Description from
Flora of China
Anthistiria Linnaeus f.
Perennial or annual, often coarse. Culms tufted. Leaf sheaths keeled; leaf blades linear; ligule short, membranous or papery. Inflorescence a leafy compound panicle composed of short racemes; each raceme on a short peduncle subtended by a sheathing spatheole, loosely arranged or gathered into fan-shaped spathate fascicles. Raceme comprising 2 pairs of large sessile homogamous spikelets at base forming an involucre, with 1–2(–5) fertile pairs above and a terminal triad, these usually deciduous, rarely raceme shed as a whole; internodes and pedicels linear. Sessile spikelet subterete or dorsally compressed; callus mostly acute to pungent, sometimes obtuse, bearded; lower glume usually leathery, margins rounded, incurving, keeled only near apex, obtuse; upper glume awnless; lower floret reduced to a hyaline lemma; upper lemma stipitiform, entire, passing into a geniculate awn with pubescent column, occasionally awnless. Pedicelled spikelet mostly larger than sessile, narrowly lanceolate, resembling homogamous; callus slender, pedicel-like; true pedicel reduced. x = 10.
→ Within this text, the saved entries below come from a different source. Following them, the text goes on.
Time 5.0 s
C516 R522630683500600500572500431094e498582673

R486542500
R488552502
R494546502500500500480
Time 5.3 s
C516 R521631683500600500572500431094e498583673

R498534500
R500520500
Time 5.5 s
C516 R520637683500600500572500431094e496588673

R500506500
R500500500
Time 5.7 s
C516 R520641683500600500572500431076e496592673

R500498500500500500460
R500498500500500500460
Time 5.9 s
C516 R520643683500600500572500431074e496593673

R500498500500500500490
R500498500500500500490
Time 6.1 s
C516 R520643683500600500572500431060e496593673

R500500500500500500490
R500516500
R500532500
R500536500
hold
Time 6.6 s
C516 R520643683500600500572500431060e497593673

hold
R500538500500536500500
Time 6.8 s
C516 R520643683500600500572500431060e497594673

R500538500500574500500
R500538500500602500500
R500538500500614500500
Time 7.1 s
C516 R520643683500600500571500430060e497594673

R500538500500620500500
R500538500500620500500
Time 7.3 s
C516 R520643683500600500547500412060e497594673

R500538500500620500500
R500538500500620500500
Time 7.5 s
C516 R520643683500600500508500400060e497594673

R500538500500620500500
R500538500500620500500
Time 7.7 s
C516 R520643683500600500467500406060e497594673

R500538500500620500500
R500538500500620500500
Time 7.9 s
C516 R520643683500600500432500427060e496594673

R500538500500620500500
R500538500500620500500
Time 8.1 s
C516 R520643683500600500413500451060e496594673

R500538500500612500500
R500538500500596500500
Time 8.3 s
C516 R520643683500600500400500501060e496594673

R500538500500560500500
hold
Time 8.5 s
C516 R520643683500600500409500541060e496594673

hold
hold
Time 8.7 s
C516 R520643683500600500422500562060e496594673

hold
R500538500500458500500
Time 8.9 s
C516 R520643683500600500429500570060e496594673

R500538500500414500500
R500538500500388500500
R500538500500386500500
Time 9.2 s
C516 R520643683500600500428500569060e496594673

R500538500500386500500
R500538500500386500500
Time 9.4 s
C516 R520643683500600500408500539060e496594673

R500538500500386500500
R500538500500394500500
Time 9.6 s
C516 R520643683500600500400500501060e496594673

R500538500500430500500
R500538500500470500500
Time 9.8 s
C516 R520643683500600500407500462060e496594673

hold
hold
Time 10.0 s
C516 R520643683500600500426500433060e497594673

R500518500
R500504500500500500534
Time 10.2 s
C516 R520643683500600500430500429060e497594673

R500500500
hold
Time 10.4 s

The number of spikelets in a raceme refers to the total of homogamous, sessile, and pedicelled spikelets. Hence racemes with seven spikelets (division 1a of the key) have only one fertile sessile spikelet and one awn. Racemes with more than one awn have more than seven spikelets.
Most species of this genus are used for forage when young.
Twenty-seven species:tropical and subtropical regions of the Old World, mainly in Asia; 13 species (four endemic) in China.